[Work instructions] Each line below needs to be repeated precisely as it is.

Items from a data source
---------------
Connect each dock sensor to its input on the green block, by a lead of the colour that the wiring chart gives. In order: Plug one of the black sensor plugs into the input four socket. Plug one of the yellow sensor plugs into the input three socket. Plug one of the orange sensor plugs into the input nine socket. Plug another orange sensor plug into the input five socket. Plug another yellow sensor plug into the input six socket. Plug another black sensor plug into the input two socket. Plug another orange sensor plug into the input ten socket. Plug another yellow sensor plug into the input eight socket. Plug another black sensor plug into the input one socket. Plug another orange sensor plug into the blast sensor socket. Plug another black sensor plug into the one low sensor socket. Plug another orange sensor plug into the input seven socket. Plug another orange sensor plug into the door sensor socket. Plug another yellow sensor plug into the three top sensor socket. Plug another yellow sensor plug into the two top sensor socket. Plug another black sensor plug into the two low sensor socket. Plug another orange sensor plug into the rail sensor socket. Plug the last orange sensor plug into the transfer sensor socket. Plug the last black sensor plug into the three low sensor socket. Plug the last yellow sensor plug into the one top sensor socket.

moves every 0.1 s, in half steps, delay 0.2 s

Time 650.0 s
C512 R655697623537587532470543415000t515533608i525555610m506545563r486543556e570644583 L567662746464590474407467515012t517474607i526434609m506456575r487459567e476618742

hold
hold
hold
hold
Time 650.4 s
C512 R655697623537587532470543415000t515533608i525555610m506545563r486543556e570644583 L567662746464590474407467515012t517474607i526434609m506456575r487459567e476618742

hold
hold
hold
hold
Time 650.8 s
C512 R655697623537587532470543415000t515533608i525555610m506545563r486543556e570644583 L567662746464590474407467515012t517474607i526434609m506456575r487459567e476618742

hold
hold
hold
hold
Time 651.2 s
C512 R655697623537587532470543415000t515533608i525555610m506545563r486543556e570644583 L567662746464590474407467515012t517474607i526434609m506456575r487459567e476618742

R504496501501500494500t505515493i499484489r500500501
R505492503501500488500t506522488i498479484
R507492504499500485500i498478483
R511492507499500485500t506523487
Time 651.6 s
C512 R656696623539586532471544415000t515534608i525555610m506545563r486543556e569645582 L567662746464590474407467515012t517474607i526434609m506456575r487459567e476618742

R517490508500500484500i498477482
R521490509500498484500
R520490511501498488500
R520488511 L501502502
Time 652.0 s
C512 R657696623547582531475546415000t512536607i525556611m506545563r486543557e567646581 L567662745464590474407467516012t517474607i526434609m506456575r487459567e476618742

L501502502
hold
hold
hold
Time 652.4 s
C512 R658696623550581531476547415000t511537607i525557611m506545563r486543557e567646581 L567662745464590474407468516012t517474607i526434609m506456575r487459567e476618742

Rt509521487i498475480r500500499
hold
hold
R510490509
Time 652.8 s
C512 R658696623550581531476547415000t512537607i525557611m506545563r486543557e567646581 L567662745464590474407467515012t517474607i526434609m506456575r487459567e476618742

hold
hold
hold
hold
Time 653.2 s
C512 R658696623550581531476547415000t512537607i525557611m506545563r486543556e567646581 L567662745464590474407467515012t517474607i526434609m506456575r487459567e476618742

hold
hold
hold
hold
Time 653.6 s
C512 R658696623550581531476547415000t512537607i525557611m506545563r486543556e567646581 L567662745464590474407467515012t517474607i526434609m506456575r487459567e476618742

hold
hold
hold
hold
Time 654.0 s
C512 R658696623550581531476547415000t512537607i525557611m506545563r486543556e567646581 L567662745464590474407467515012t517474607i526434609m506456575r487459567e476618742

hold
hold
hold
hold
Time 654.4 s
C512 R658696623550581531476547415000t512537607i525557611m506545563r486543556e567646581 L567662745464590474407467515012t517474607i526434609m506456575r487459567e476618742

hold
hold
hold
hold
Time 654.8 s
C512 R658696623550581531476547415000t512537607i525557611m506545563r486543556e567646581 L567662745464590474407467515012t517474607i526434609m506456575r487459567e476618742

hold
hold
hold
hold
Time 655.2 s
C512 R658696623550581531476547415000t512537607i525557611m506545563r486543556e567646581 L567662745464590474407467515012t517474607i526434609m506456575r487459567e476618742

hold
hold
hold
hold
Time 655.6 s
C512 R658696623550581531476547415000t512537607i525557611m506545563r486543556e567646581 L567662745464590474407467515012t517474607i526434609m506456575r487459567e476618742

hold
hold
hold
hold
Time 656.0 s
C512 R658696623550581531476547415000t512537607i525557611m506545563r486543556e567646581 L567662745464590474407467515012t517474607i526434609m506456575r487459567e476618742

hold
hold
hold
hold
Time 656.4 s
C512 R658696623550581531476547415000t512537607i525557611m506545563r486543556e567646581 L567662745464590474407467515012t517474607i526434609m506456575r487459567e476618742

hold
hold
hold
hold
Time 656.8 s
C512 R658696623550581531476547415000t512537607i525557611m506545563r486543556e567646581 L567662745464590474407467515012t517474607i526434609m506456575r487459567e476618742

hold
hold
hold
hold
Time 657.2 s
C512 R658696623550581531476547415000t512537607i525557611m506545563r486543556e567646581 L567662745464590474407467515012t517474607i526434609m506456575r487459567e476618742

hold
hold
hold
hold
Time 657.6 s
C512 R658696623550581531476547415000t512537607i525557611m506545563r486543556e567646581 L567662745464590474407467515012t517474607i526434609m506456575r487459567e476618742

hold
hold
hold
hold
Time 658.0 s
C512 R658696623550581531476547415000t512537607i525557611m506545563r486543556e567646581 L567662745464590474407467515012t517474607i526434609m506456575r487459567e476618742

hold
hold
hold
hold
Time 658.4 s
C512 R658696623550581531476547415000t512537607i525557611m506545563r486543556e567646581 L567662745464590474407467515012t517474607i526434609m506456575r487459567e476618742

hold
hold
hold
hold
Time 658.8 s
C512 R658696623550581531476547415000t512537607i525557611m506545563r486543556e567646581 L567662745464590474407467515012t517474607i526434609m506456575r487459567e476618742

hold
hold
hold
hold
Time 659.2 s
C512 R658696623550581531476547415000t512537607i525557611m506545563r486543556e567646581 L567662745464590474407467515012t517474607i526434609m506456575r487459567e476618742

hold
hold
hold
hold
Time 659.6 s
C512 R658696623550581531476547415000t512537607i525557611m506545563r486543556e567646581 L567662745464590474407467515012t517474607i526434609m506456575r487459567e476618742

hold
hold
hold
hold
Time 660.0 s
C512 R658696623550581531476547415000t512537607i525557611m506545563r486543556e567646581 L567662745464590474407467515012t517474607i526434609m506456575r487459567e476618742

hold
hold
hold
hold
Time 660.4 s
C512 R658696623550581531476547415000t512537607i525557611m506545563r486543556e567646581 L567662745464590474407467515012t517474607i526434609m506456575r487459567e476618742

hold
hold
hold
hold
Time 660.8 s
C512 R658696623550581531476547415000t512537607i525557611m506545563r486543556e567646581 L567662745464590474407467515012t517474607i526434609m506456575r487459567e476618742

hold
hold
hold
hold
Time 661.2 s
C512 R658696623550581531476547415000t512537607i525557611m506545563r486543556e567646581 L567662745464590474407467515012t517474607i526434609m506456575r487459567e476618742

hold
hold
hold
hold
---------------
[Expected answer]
Connect each dock sensor to its input on the green block, by a lead of the colour that the wiring chart gives. In order: Plug one of the black sensor plugs into the input four socket. Plug one of the yellow sensor plugs into the input three socket. Plug one of the orange sensor plugs into the input nine socket. Plug another orange sensor plug into the input five socket. Plug another yellow sensor plug into the input six socket. Plug another black sensor plug into the input two socket. Plug another orange sensor plug into the input ten socket. Plug another yellow sensor plug into the input eight socket. Plug another black sensor plug into the input one socket. Plug another orange sensor plug into the blast sensor socket. Plug another black sensor plug into the one low sensor socket. Plug another orange sensor plug into the input seven socket. Plug another orange sensor plug into the door sensor socket. Plug another yellow sensor plug into the three top sensor socket. Plug another yellow sensor plug into the two top sensor socket. Plug another black sensor plug into the two low sensor socket. Plug another orange sensor plug into the rail sensor socket. Plug the last orange sensor plug into the transfer sensor socket. Plug the last black sensor plug into the three low sensor socket. Plug the last yellow sensor plug into the one top sensor socket.

moves every 0.1 s, in half steps, delay 0.2 s

Time 650.0 s
C512 R655697623537587532470543415000t515533608i525555610m506545563r486543556e570644583 L567662746464590474407467515012t517474607i526434609m506456575r487459567e476618742

hold
hold
hold
hold
Time 650.4 s
C512 R655697623537587532470543415000t515533608i525555610m506545563r486543556e570644583 L567662746464590474407467515012t517474607i526434609m506456575r487459567e476618742

hold
hold
hold
hold
Time 650.8 s
C512 R655697623537587532470543415000t515533608i525555610m506545563r486543556e570644583 L567662746464590474407467515012t517474607i526434609m506456575r487459567e476618742

hold
hold
hold
hold
Time 651.2 s
C512 R655697623537587532470543415000t515533608i525555610m506545563r486543556e570644583 L567662746464590474407467515012t517474607i526434609m506456575r487459567e476618742

R504496501501500494500t505515493i499484489r500500501
R505492503501500488500t506522488i498479484
R507492504499500485500i498478483
R511492507499500485500t506523487
Time 651.6 s
C512 R656696623539586532471544415000t515534608i525555610m506545563r486543556e569645582 L567662746464590474407467515012t517474607i526434609m506456575r487459567e476618742

R517490508500500484500i498477482
R521490509500498484500
R520490511501498488500
R520488511 L501502502
Time 652.0 s
C512 R657696623547582531475546415000t512536607i525556611m506545563r486543557e567646581 L567662745464590474407467516012t517474607i526434609m506456575r487459567e476618742

L501502502
hold
hold
hold
Time 652.4 s
C512 R658696623550581531476547415000t511537607i525557611m506545563r486543557e567646581 L567662745464590474407468516012t517474607i526434609m506456575r487459567e476618742

Rt509521487i498475480r500500499
hold
hold
R510490509
Time 652.8 s
C512 R658696623550581531476547415000t512537607i525557611m506545563r486543557e567646581 L567662745464590474407467515012t517474607i526434609m506456575r487459567e476618742

hold
hold
hold
hold
Time 653.2 s
C512 R658696623550581531476547415000t512537607i525557611m506545563r486543556e567646581 L567662745464590474407467515012t517474607i526434609m506456575r487459567e476618742

hold
hold
hold
hold
Time 653.6 s
C512 R658696623550581531476547415000t512537607i525557611m506545563r486543556e567646581 L567662745464590474407467515012t517474607i526434609m506456575r487459567e476618742

hold
hold
hold
hold
Time 654.0 s
C512 R658696623550581531476547415000t512537607i525557611m506545563r486543556e567646581 L567662745464590474407467515012t517474607i526434609m506456575r487459567e476618742

hold
hold
hold
hold
Time 654.4 s
C512 R658696623550581531476547415000t512537607i525557611m506545563r486543556e567646581 L567662745464590474407467515012t517474607i526434609m506456575r487459567e476618742

hold
hold
hold
hold
Time 654.8 s
C512 R658696623550581531476547415000t512537607i525557611m506545563r486543556e567646581 L567662745464590474407467515012t517474607i526434609m506456575r487459567e476618742

hold
hold
hold
hold
Time 655.2 s
C512 R658696623550581531476547415000t512537607i525557611m506545563r486543556e567646581 L567662745464590474407467515012t517474607i526434609m506456575r487459567e476618742

hold
hold
hold
hold
Time 655.6 s
C512 R658696623550581531476547415000t512537607i525557611m506545563r486543556e567646581 L567662745464590474407467515012t517474607i526434609m506456575r487459567e476618742

hold
hold
hold
hold
Time 656.0 s
C512 R658696623550581531476547415000t512537607i525557611m506545563r486543556e567646581 L567662745464590474407467515012t517474607i526434609m506456575r487459567e476618742

hold
hold
hold
hold
Time 656.4 s
C512 R658696623550581531476547415000t512537607i525557611m506545563r486543556e567646581 L567662745464590474407467515012t517474607i526434609m506456575r487459567e476618742

hold
hold
hold
hold
Time 656.8 s
C512 R658696623550581531476547415000t512537607i525557611m506545563r486543556e567646581 L567662745464590474407467515012t517474607i526434609m506456575r487459567e476618742

hold
hold
hold
hold
Time 657.2 s
C512 R658696623550581531476547415000t512537607i525557611m506545563r486543556e567646581 L567662745464590474407467515012t517474607i526434609m506456575r487459567e476618742

hold
hold
hold
hold
Time 657.6 s
C512 R658696623550581531476547415000t512537607i525557611m506545563r486543556e567646581 L567662745464590474407467515012t517474607i526434609m506456575r487459567e476618742

hold
hold
hold
hold
Time 658.0 s
C512 R658696623550581531476547415000t512537607i525557611m506545563r486543556e567646581 L567662745464590474407467515012t517474607i526434609m506456575r487459567e476618742

hold
hold
hold
hold
Time 658.4 s
C512 R658696623550581531476547415000t512537607i525557611m506545563r486543556e567646581 L567662745464590474407467515012t517474607i526434609m506456575r487459567e476618742

hold
hold
hold
hold
Time 658.8 s
C512 R658696623550581531476547415000t512537607i525557611m506545563r486543556e567646581 L567662745464590474407467515012t517474607i526434609m506456575r487459567e476618742

hold
hold
hold
hold
Time 659.2 s
C512 R658696623550581531476547415000t512537607i525557611m506545563r486543556e567646581 L567662745464590474407467515012t517474607i526434609m506456575r487459567e476618742

hold
hold
hold
hold
Time 659.6 s
C512 R658696623550581531476547415000t512537607i525557611m506545563r486543556e567646581 L567662745464590474407467515012t517474607i526434609m506456575r487459567e476618742

hold
hold
hold
hold
Time 660.0 s
C512 R658696623550581531476547415000t512537607i525557611m506545563r486543556e567646581 L567662745464590474407467515012t517474607i526434609m506456575r487459567e476618742

hold
hold
hold
hold
Time 660.4 s
C512 R658696623550581531476547415000t512537607i525557611m506545563r486543556e567646581 L567662745464590474407467515012t517474607i526434609m506456575r487459567e476618742

hold
hold
hold
hold
Time 660.8 s
C512 R658696623550581531476547415000t512537607i525557611m506545563r486543556e567646581 L567662745464590474407467515012t517474607i526434609m506456575r487459567e476618742

hold
hold
hold
hold
Time 661.2 s
C512 R658696623550581531476547415000t512537607i525557611m506545563r486543556e567646581 L567662745464590474407467515012t517474607i526434609m506456575r487459567e476618742

hold
hold
hold
hold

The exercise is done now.